To the Editors:
We read with interest the study by van Leeuwen et al. 1 concerning the use of the T-SPOTTM.TB (Oxford Immunotec, Oxford, UK) interferon-γ release assay (IGRA) to rule out the diagnosis of active Mycobacterium tuberculosis infection. We disagree, however, with the use of the IGRA tests for ruling out active M. tuberculosis infection, especially in immunocompromised subjects. Sensitivity of T-SPOTTM.TB in immunocompromised subjects, although most certainly higher than that of tuberculin skin test (TST), is clearly <100%. The best sensitivities reported for HIV-infected subjects with active tuberculosis (TB) are 90% 2.
A Bayesian analysis of the cases presented illustrates the limitations of relying on IGRA tests to rule out TB 3, 4. In case A, a young female refugee from Bosnia develops a lingular infiltrate and has acid-fast bacilli (AFB) on examination of bronchoalveolar lavage (BAL). Incidence of TB in Bosnia is 52×10−5 5, almost eight times that of the Netherlands. Clinical presentation is compatible with rapid progression of TB after a recent infection; HIV status is not specified. Reported sensitivity for the T-SPOTTM.TB ranges 83–100% and specificity is in the 96–100% range 6. We would consider the probability of TB in this case as at least intermediate (0.25–0.75) or high (>0.75). Post-test probability of TB, if T-SPOTTM.TB is negative, would be 5–34% for a sensitivity of 83% and a specificity of 98%, and 2–13% for a sensitivity of 95%; if the pre-test probability is high, post-test probability increases markedly. In both cases, a negative IGRA test definitely cannot be used to rule out active TB.
Case B is that of an immunosuppressed 54-yr-old subject with an atypical radiological presentation for TB but with AFB on BAL smears. In this case, sensitivity of the T-SPOTTM.TB assay is unknown but is, at best, 90% based on available data in HIV-infected subjects 2. The same Bayesian approach, for an intermediate pre-test probability (i.e. 0.25–0.75), yields a post-test probability of disease, with a negative T-SPOTTM.TB, of 3–23%. In an immunosuppressed individual, these values are too high to rule out active TB and therapeutic decisions must rely on the identification of the organism involved by PCR and cultures.
Cases C and D are also clinical presentations with at least an intermediate probability of M. tuberculosis infection. In case C, nonspecified mycobacteria grow on culture media, and, in case D, AFB were found on biological samples; thus the negative T-SPOTTM.TB results in these settings at most suggest the possibility of an alternative diagnosis.
van Leeuwen et al. 1 mention that speed to rule out TB is of great importance in terms of infection-control measures. However, with the exception of immunosuppressed individuals or young children in whom immediate clinical work-up is mandatory, IGRA tests and TST take 6–8 weeks to convert after infection: no large-scale contact-tracing procedure is warranted for the first 2 months following diagnosis and treatment of the index case.
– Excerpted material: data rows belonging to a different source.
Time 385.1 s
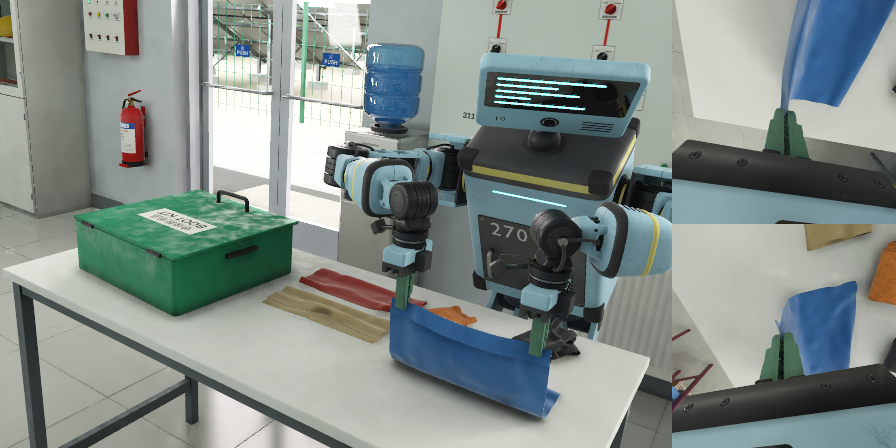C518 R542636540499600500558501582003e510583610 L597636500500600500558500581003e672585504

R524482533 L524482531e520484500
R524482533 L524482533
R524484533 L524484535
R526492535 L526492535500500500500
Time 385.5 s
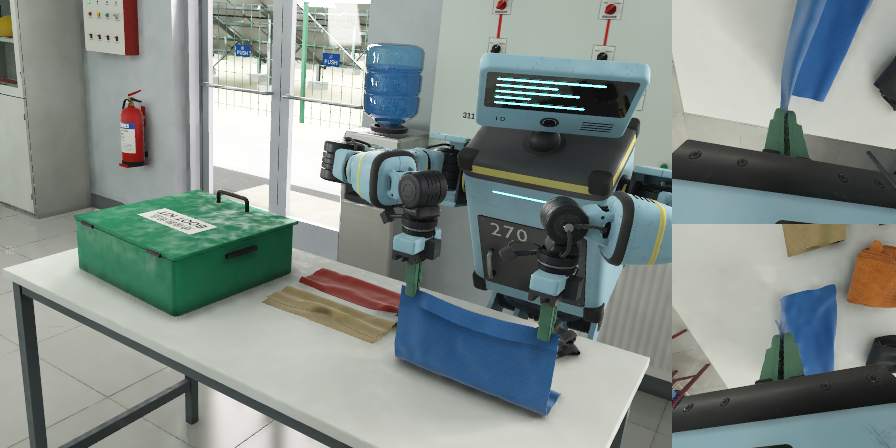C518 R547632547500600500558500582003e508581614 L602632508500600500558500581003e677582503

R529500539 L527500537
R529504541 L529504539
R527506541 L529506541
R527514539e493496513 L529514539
Sensitivity, likelihood ratio in the event of a negative test and pre-test probability are of major importance to rule out active disease. Furthermore, sensitivity varies according to the IGRA test used and according to the population tested. Ferrara et al. 7 studied both IGRA tests in routine clinical practice and reported a 16–25% false-negative rate (a sensitivity of 75–84%) in 24 subjects with active TB, using both IGRA tests available. Sensitivity reported for T-SPOTTM.TB is 83–100% and is 64–97% for QuantiFERON-TB GOLD (Cellestis, Carnegie, Victoria, Australia); this is on average slightly lower than that of T-SPOTTM.TB 8–10.
The Centers for Disease Control and Prevention 2005 guidelines state that, for reasons of suboptimal sensitivity, a negative QuantiFERON-TB GOLD test cannot be used to exclude the diagnosis of active TB 11. Although the sensitivity of the T-SPOTTM.TB is probably better on average than that of the QuantiFERON-TB GOLD, there are too many clinical situations, such as all forms of immunosuppression, severe comorbidity, HIV infection, older subjects, in which its sensitivity is probably decreased and thus Centers for Disease Control and Prevention guidelines appear reasonable for both IGRA tests. T-SPOTTM.TB may at the very best reasonably rule out Mycobacterium tuberculosis infection in immunocompetent individuals, without any risk factor for exposure to TB, and with a low clinical pre-test probability of Mycobacterium tuberculosis infection (<0.25).